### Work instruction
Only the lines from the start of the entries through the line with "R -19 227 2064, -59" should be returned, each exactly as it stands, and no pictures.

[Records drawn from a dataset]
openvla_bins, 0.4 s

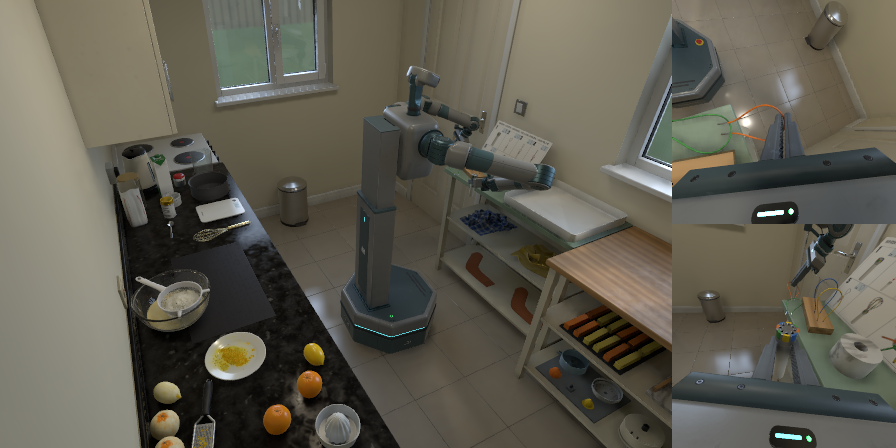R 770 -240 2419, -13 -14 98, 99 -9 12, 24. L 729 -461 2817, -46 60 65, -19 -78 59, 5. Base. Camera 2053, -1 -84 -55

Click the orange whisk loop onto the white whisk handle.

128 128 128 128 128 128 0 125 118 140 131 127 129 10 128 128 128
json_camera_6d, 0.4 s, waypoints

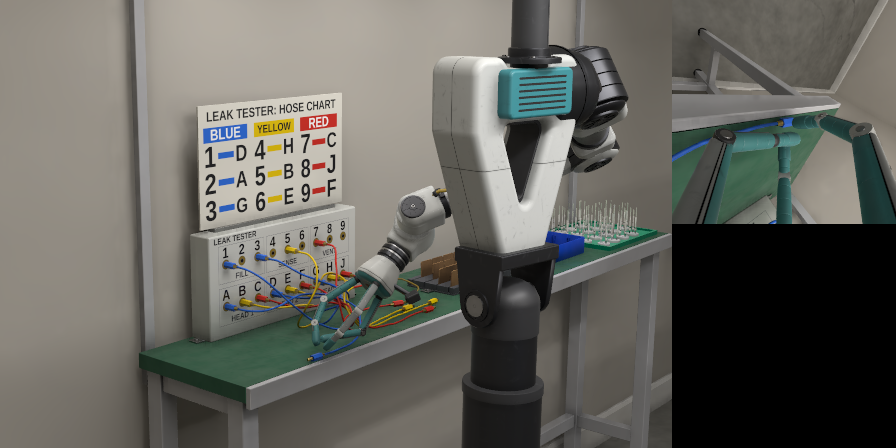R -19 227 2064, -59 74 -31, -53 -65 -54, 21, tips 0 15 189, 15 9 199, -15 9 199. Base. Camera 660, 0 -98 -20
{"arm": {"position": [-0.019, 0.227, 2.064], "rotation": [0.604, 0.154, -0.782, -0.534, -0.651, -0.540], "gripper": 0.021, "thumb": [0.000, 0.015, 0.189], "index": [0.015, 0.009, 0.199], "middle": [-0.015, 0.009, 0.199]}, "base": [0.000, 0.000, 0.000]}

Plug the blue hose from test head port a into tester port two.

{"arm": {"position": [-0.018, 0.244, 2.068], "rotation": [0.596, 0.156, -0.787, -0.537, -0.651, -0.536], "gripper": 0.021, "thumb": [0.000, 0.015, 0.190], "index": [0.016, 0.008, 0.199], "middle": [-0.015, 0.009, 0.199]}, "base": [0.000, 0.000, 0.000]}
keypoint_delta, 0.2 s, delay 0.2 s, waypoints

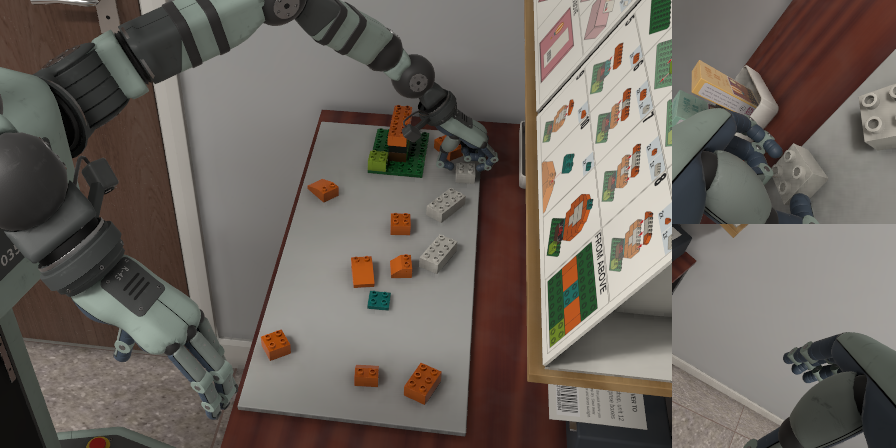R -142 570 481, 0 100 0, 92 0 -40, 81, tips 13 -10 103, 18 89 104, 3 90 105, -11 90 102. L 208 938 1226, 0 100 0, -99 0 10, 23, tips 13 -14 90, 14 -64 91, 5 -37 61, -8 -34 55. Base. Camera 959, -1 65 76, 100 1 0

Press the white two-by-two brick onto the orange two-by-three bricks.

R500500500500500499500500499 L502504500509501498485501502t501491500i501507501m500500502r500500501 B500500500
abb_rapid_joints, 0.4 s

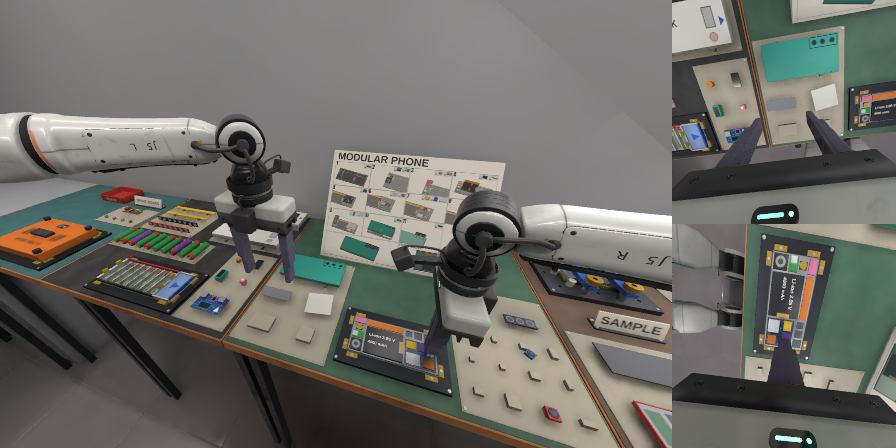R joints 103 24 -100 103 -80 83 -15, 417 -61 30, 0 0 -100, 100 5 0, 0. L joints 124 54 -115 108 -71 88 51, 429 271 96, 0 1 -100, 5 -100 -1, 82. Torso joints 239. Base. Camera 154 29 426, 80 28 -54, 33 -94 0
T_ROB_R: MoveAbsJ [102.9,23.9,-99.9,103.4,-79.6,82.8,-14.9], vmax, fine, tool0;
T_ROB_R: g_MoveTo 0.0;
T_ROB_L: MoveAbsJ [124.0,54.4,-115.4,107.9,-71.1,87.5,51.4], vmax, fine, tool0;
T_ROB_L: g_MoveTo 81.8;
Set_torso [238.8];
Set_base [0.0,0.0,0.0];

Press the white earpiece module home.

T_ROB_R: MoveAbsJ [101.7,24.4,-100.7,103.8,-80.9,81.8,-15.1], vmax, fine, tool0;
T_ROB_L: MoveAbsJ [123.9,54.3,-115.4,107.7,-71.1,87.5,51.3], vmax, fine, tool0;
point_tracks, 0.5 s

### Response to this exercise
openvla_bins, 0.4 s

R 770 -240 2419, -13 -14 98, 99 -9 12, 24. L 729 -461 2817, -46 60 65, -19 -78 59, 5. Base. Camera 2053, -1 -84 -55

Click the orange whisk loop onto the white whisk handle.

128 128 128 128 128 128 0 125 118 140 131 127 129 10 128 128 128
json_camera_6d, 0.4 s, waypoints

R -19 227 2064, -59 74 -31, -53 -65 -54, 21, tips 0 15 189, 15 9 199, -15 9 199. Base. Camera 660, 0 -98 -20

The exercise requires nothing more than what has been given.